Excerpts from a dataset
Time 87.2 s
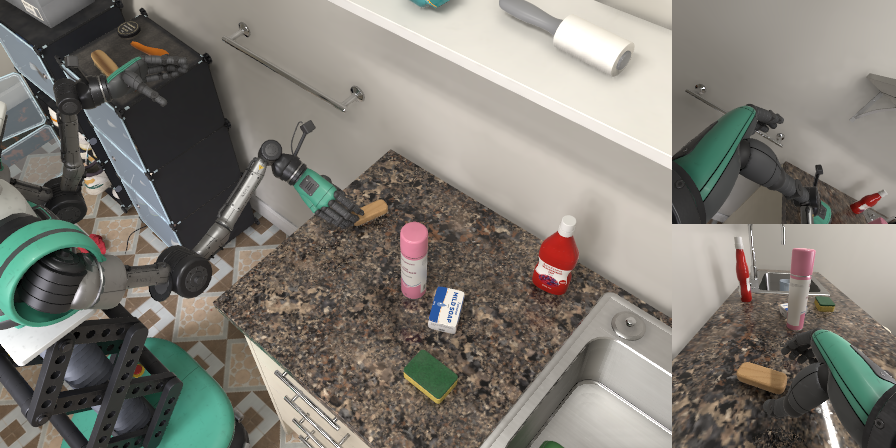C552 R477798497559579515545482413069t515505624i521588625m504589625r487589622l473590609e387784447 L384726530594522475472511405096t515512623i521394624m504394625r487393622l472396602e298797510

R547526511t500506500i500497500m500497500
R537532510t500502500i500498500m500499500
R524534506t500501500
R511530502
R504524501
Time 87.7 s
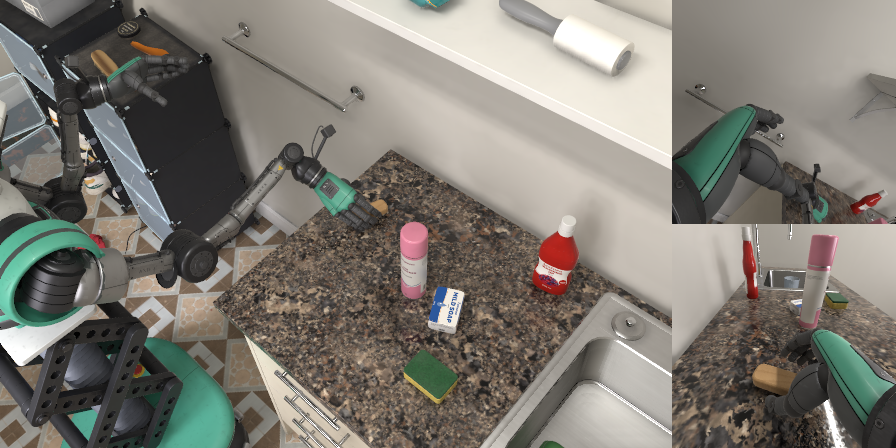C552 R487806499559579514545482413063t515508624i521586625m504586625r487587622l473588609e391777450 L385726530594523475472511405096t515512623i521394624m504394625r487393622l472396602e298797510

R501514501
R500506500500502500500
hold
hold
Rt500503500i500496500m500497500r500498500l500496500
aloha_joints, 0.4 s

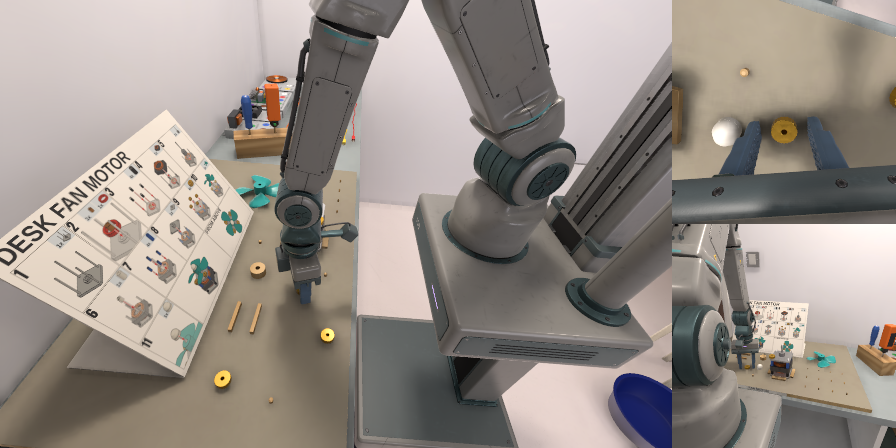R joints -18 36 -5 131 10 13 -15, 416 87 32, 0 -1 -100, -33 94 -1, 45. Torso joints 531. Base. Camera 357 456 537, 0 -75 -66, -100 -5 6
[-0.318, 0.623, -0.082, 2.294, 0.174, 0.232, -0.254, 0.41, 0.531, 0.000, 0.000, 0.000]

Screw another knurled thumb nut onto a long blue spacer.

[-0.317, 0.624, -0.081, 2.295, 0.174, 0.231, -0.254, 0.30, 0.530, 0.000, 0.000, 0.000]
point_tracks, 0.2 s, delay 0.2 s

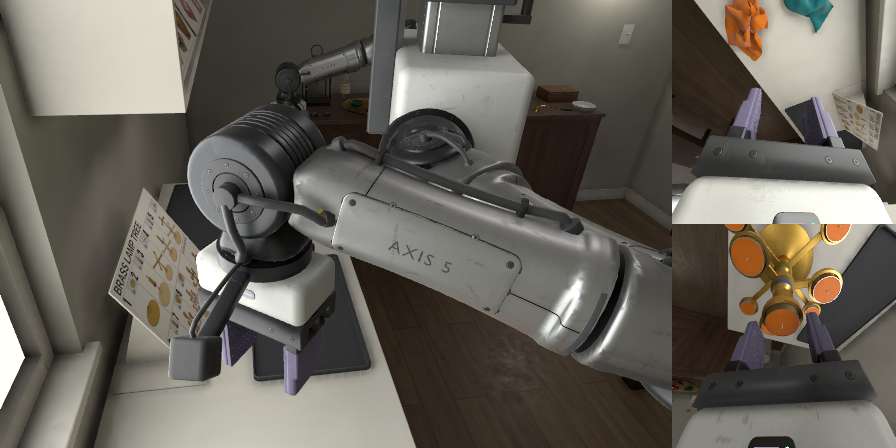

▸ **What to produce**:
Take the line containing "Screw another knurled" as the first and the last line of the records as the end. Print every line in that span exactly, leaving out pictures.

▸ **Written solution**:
Screw another knurled thumb nut onto a long blue spacer.

[-0.317, 0.624, -0.081, 2.295, 0.174, 0.231, -0.254, 0.30, 0.530, 0.000, 0.000, 0.000]
point_tracks, 0.2 s, delay 0.2 s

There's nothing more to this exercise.